Scatter-Gather. A scatter-gather mechanism would have been ideal to implement direct diffs without incurring the penalty of multiple message latencies. In the absence of scatter-gather, preliminary calculations indicate that direct diff solutions win over the diff copy solution only when the chunks of consecutive updates are large enough to offset the latency of sending multiple messages using VIA.

To understand the impact of writing diffs directly, avoiding copies but without scatter-gather, we looked at two of the applications, viz., Radix and Barnes which generate a substantial amount of diff traffic. When diffs are written directly, a message is generated for every contiguous dirty segment in the page. Radix achieves an improvement in performance by writing diffs directly, whereas the performance of Barnes degrades. On a careful look at the granularity of the writes and the number of dirty segments per modified page, we realized that Radix resulted in only one contiguous dirty segment per page, whereas Barnes resulted in about 21 dirty segments per page. For Barnes, the overhead of sending multiple dirty segments per page outweighs the improvement achieved by avoiding the copy.

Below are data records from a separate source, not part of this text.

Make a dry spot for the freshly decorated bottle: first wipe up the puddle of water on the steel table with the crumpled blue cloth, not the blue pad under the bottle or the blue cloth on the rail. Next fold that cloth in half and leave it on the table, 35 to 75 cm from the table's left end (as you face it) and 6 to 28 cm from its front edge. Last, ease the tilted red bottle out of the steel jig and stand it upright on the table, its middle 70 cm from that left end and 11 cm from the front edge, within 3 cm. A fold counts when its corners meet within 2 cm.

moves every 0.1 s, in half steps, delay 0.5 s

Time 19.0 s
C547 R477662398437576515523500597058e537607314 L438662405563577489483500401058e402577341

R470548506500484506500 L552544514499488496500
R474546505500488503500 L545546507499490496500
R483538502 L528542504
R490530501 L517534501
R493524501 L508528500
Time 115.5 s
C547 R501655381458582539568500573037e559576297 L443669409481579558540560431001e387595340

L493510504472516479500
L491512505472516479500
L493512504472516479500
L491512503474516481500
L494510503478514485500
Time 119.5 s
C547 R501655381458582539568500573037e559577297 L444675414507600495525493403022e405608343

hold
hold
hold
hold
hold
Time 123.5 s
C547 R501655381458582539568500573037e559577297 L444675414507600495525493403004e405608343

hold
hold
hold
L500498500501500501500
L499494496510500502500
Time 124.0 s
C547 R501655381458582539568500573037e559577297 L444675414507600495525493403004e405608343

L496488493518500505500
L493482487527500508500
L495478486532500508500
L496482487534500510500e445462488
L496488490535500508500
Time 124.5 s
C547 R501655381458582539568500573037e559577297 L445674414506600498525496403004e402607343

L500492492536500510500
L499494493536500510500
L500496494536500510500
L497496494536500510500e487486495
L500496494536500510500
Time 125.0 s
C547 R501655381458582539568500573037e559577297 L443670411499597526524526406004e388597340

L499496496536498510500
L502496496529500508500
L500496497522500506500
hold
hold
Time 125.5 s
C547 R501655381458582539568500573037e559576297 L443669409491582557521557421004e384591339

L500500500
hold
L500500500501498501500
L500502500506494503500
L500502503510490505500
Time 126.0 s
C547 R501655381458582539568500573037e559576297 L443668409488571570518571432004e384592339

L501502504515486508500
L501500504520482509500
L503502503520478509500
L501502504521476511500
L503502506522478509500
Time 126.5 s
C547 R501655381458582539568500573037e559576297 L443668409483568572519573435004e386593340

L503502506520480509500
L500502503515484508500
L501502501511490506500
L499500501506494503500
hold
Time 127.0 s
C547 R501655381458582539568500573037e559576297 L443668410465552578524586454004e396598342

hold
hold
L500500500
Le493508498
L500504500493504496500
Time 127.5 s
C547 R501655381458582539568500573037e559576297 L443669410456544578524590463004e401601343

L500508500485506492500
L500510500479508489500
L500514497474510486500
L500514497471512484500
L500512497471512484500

What VIA provides as scatter-gather support is however insufficient for the implementation of direct diffs with one message per page. VIA allows the source of an RDMA Write to be specified as a list of gather buffers. However, this gather mechanism doesn't allow us to specify multiple addresses on the destination node. In software DSM, transfer of diffs for any page involves transfer of multiple contiguous dirty segments contained within the page.

We try to estimate the potential performance improvement with scatter-gather support from VIA. We can calculate this by subtracting the time to apply the diff from the handler time. Knowing the total diff size that was transferred and approximating the diff application time with the memory copy time, for all seven applications we studied, we got a gain of no more than 5%. This is consistent with what other people have shown  [2].

Remote Read. RDMA Read is a VIA feature that allows fetching of data without interrupting the processor on the remote node. Although present in the VIA specification, the VIA implementation that we used in our experiments does not support RDMA Read. We try to make a rough approximation of the impact of RDMA Read on the performance results.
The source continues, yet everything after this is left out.